Advantages of this novel integration technique:

Simple: no processing of the electronic chips and the optics such as a.o. alignment marks, micro pins, holes and grooves is required. No complex packages with multiple elements or sub-mounts are needed. Very few integration steps are necessary to merge the optics with the optoelectronic chips. The connector between modules have few constraining requirements.

• Flexible: : this integration method can be relatively easily and quickly adapted to different kind of chips (as demonstrated) and image relay based optical systems. A change of chip, chip carrier, optics or optical package can for instance only require a modification of the height of the spacers. Also, the optical package is not in contact with the chip what allows for example the use of wire bonding techniques.
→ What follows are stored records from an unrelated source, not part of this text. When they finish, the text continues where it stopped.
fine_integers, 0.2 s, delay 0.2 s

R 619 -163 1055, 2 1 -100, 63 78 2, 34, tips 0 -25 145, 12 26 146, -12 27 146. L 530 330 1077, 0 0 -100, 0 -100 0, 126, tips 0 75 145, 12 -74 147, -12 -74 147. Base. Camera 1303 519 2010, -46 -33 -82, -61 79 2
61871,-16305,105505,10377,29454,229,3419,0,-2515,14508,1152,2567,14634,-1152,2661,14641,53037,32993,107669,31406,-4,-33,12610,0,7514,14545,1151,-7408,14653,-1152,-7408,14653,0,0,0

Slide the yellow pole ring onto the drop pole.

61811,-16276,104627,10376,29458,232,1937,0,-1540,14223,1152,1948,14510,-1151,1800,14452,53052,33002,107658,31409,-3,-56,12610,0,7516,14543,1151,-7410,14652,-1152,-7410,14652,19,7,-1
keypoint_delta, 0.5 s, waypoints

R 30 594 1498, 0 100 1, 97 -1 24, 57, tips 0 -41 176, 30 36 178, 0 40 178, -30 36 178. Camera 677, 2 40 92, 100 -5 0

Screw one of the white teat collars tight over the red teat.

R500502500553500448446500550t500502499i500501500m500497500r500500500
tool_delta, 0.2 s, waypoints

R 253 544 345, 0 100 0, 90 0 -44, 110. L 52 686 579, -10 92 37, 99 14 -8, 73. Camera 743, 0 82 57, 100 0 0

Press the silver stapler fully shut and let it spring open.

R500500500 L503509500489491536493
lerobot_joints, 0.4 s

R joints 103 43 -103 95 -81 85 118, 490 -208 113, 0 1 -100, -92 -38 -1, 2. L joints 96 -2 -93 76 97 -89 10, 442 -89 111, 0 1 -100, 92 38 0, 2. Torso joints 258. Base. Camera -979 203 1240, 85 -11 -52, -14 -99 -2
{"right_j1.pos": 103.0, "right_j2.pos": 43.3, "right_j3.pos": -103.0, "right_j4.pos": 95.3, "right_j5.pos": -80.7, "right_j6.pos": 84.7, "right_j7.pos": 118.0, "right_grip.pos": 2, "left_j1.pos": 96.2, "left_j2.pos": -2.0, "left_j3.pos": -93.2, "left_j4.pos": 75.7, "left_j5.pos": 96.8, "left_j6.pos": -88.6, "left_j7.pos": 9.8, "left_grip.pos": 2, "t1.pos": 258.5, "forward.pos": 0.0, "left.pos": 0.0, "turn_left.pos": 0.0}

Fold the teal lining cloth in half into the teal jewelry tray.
• Modularity: when the modules are fabricated, they can be plugged or fix together. No additional optics or electro-mechanical components as e.g. Risley prisms or MEMs are needed to realize the alignment. Moreover, different components could be inserted between modules such as cube splitters or diffractive optical elements.

•  Accurate: we believe that the chip package can be integrated to the optical package with micron-precision if the machine vision system makes use of high magnification microscope objective. The precision will also depend on the imaging properties of the optical system and the development of suitable connectors to link the modules. With our quite simple packages, a lateral misalignment of only 20 ± 20µm was already obtained. Professional fabrication methods and package designs should greatly reduce it.

•  Easy to manufacturable:  this integration method could be automated using a machine vision system and motorized position stages as explained before. These are quite inexpensive  equipment..

•  Dust-free: : by choosing appropriate design for the optical and chip packages and the spacers, dust-free free-space systems can be easily realized.

•  Rugged: as all elements can be fixed or connected together, optoelectronic systems should remain stable.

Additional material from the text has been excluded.